We are looking for a Network and Cloud AI Engineer to design, deploy, and optimize our AI infrastructure across cloud and hybrid environments. This role combines strong networking fundamentals with hands-on experience in AI/ML deployment, cloud infrastructure, and data pipelines.
You will collaborate closely with data scientists, cloud architects, and DevOps engineers to deliver scalable, secure, and high-performance AI solutions.
Responsibilities
Infrastructure & Cloud
Design and manage cloud-native AI platforms (e.g., Databricks, Azure ML, SageMaker, GCP Vertex AI)

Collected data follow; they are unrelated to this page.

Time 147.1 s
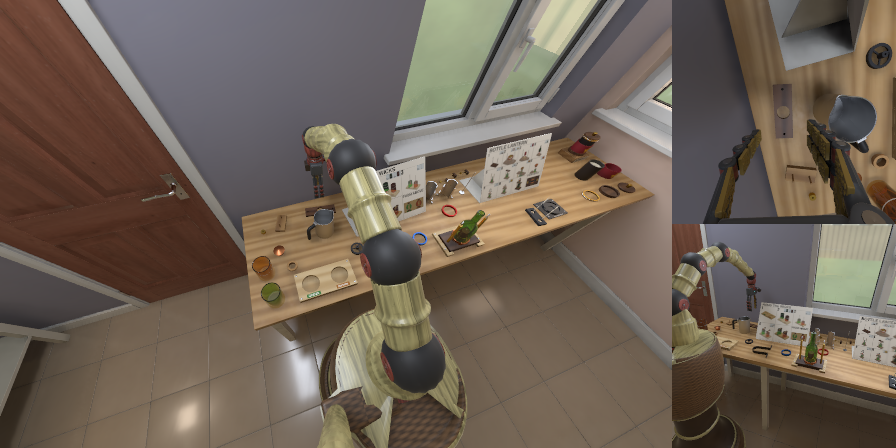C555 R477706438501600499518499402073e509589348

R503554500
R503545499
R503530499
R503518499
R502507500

Optimize network performance for real-time and distributed AI workloads
Manage GPU/TPU infrastructure and scalable compute environments
Deploy models using containerization technologies (Docker, Kubernetes)
Networking & Security
Configure VPCs, load balancers, firewalls, and VPNs
Secure communication between edge devices, cloud, and data sources
Implement IAM policies, encryption, and access controls
AI & MLOps
Support AI workflows: data prep, training, deployment, and monitoring
Build and maintain ML pipelines using MLflow, Kubeflow, or CI/CD tools
Monitor models for performance, drift, and cost efficiency
Optimize AI models for edge, hybrid, and cloud deployment
Collaboration & Documentation
Work with data scientists and DevOps teams on model lifecycle
Document infrastructure, architecture, and processes
Participate in code reviews and architecture planning
Qualifications
Required
Bachelor's or Master's in Computer Science, Engineering, or related field
3-7 years of experience in cloud infrastructure, networking, or AI deployment
Experience with AWS, Azure, or GCP networking and AI tools
Proficiency with Docker and Kubernetes
Strong understanding of networking (VPCs, routing, firewalls, etc.)
Familiarity with ML tools like MLflow, SageMaker, or Azure ML
Programming in Python and scripting in Bash/PowerShell
Preferred
Certifications in Databricks, AWS ML, Azure AI, or GCP ML
Experience with Kafka, Pub/Sub, or other data streaming tools
Knowledge of edge model optimization (e.g., ONNX, TensorRT)
Experience in regulated domains (e.g., healthcare, finance, telecom)
Tools & Technologies
Cloud:
AWS, Azure, GCP
AI Platforms:
Databricks, MLflow, Kubeflow, SageMaker, Azure ML
Networking:
VPC, DNS, Load Balancers, VPN, Private Link
DevOps:
Terraform, Ansible, GitHub Actions, Jenkins
Languages:
Python, SQL, Bash
Benefits
Competitive salary with performance bonus
Flexible remote work arrangements
Certification and training sponsorship
Health, dental, and vision insurance
Learning and development budget
Note
: At this time, we are not seeking assistance from staffing or recruitment agencies.